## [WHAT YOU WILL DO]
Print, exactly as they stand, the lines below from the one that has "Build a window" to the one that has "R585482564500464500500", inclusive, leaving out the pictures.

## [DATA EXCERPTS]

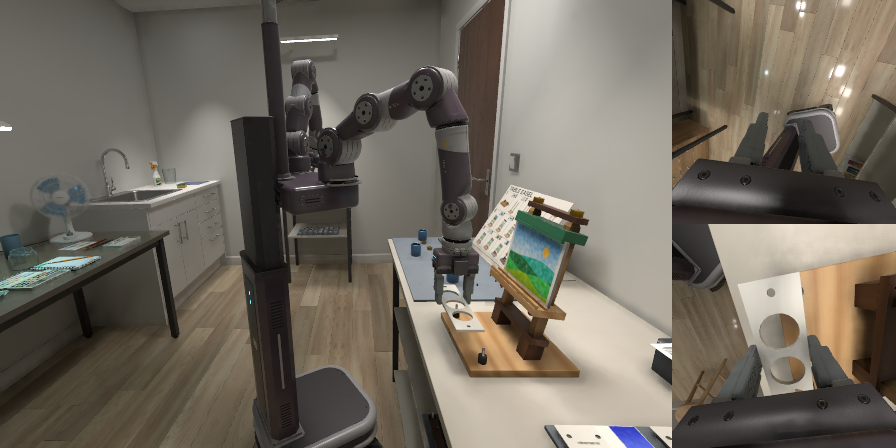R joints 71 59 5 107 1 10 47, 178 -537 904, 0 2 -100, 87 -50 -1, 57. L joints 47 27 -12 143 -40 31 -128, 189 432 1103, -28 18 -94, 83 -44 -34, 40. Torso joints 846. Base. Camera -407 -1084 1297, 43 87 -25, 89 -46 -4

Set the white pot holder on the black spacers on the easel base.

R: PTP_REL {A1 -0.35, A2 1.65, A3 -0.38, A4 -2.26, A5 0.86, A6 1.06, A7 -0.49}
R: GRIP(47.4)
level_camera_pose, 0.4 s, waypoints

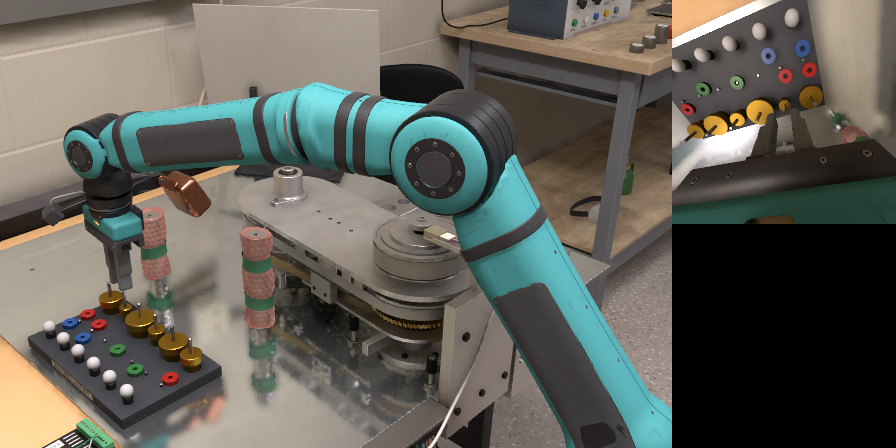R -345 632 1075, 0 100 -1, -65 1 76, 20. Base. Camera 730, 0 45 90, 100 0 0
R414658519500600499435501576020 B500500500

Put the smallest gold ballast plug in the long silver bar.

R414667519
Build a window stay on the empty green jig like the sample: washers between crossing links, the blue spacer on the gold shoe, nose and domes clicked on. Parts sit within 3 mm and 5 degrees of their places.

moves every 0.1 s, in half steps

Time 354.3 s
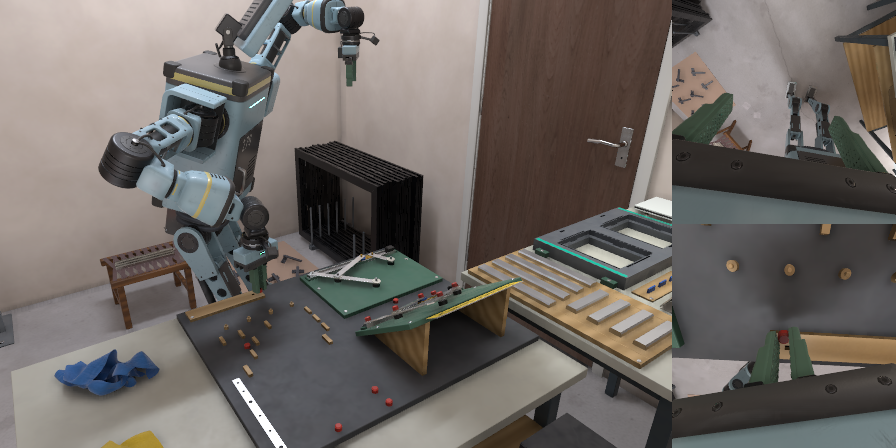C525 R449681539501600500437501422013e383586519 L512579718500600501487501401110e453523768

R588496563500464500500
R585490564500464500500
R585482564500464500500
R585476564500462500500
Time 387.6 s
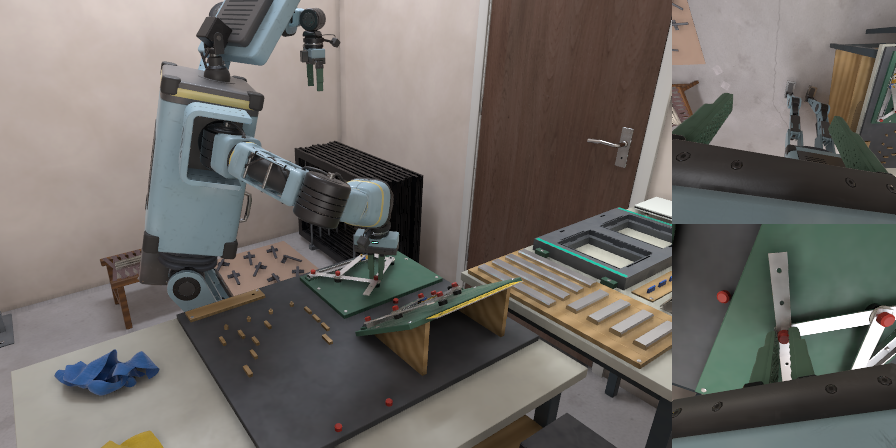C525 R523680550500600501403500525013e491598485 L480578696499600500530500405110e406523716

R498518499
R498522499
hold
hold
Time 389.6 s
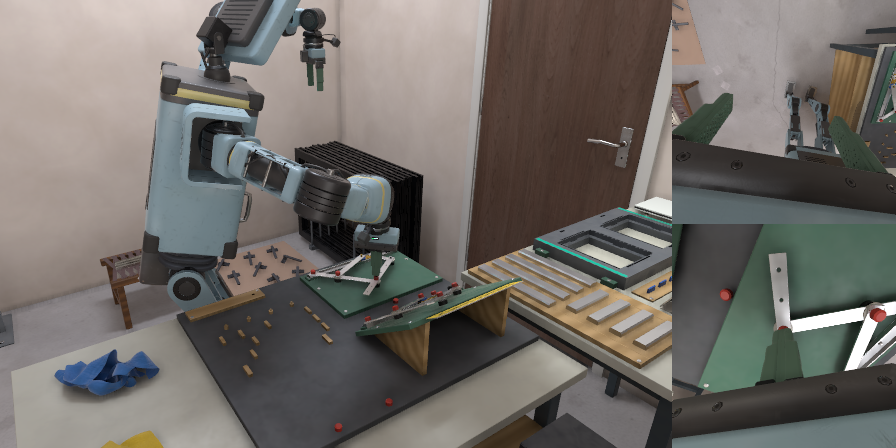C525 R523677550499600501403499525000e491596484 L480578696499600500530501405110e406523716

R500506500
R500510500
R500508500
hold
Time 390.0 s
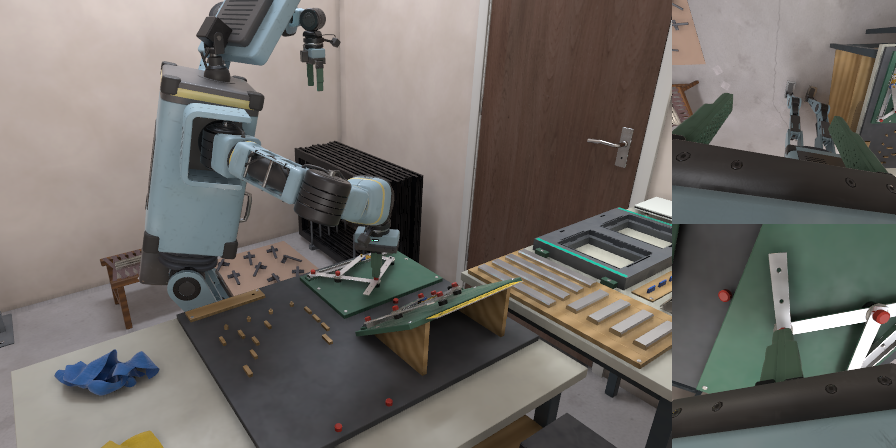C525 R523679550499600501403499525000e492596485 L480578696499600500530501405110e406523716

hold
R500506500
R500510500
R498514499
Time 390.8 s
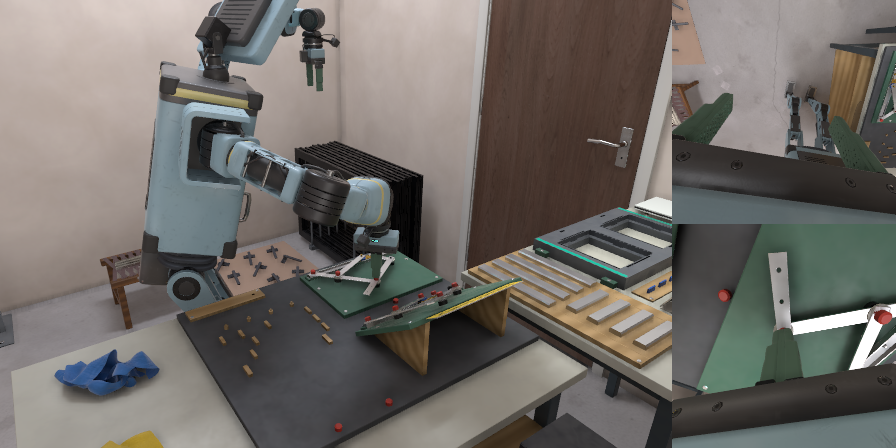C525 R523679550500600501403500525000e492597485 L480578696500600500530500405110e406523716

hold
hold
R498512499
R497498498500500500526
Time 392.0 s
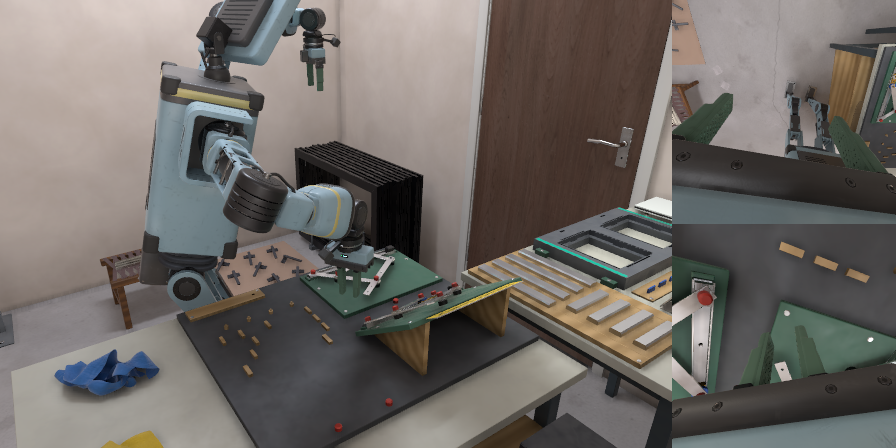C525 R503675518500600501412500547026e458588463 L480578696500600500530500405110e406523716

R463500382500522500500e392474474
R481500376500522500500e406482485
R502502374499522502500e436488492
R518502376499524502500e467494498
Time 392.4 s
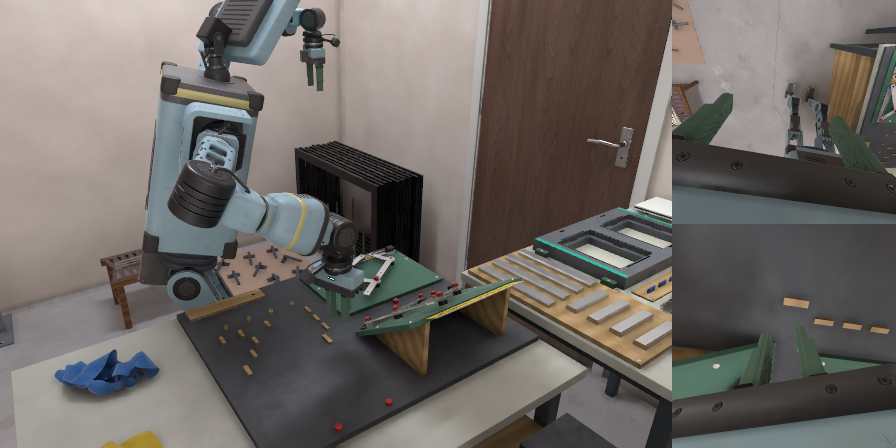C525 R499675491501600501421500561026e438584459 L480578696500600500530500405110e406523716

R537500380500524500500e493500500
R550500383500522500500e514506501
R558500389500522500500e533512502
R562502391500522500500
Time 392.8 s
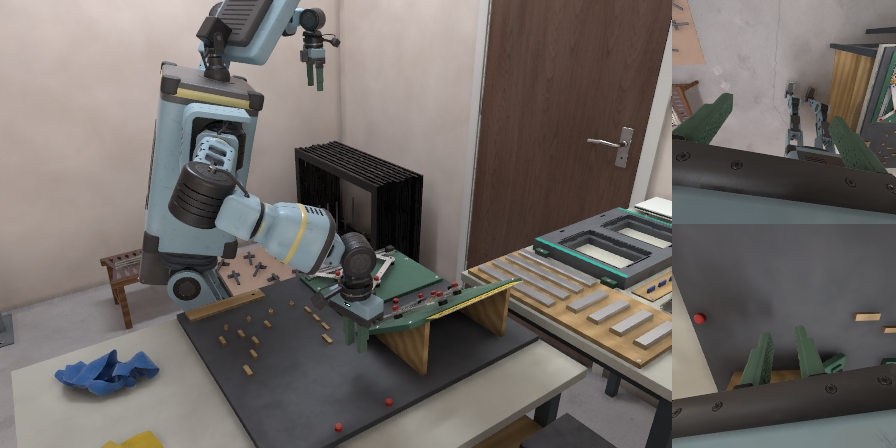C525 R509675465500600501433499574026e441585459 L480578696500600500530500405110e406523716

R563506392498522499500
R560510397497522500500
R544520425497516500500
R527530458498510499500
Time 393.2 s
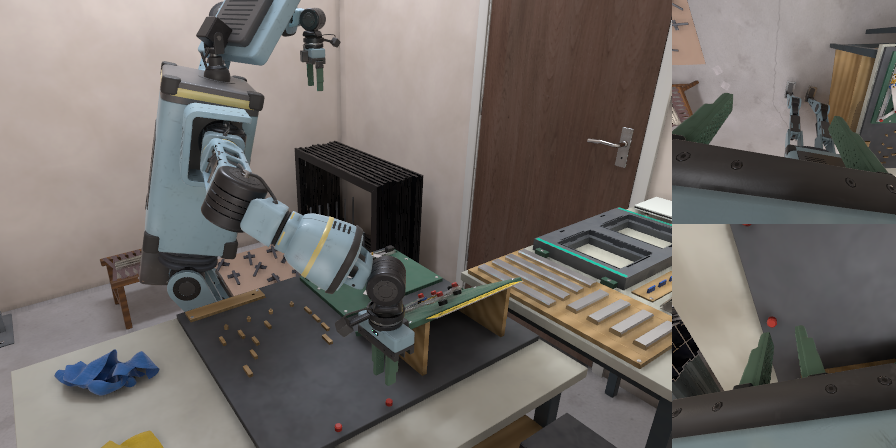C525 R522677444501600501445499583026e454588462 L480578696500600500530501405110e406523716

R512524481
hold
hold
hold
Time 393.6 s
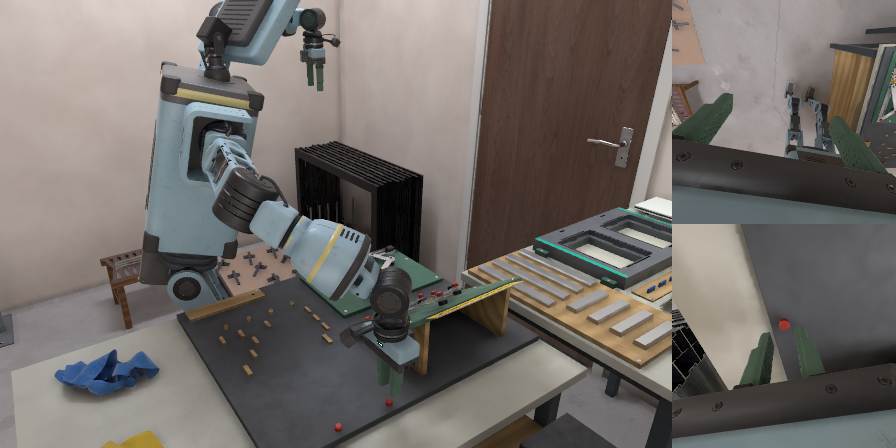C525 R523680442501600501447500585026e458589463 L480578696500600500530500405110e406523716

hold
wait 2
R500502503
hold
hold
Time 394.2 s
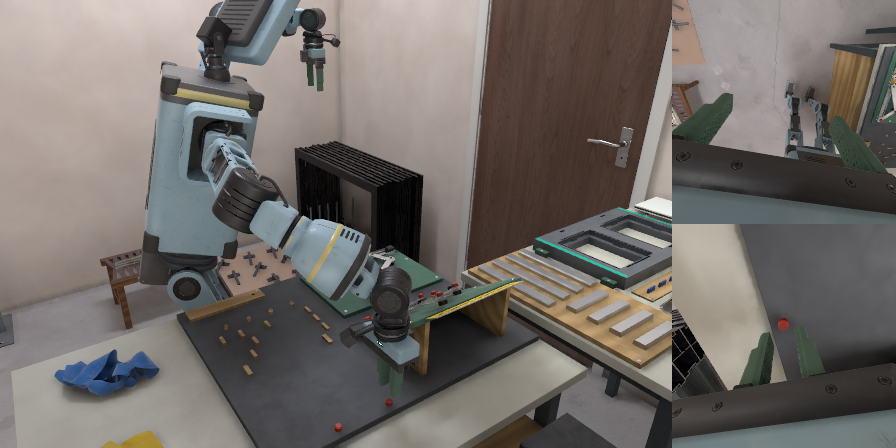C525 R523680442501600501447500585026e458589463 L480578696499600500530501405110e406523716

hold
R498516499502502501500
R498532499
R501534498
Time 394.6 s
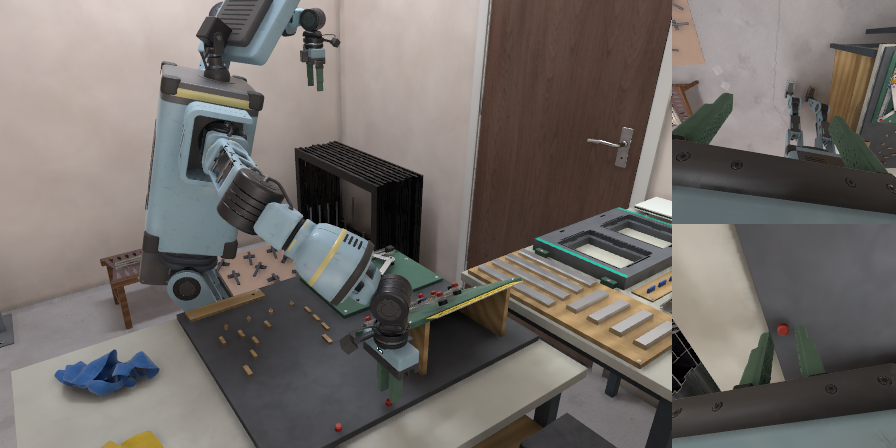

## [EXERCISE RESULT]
Build a window stay on the empty green jig like the sample: washers between crossing links, the blue spacer on the gold shoe, nose and domes clicked on. Parts sit within 3 mm and 5 degrees of their places.

moves every 0.1 s, in half steps

Time 354.3 s
C525 R449681539501600500437501422013e383586519 L512579718500600501487501401110e453523768

R588496563500464500500
R585490564500464500500
R585482564500464500500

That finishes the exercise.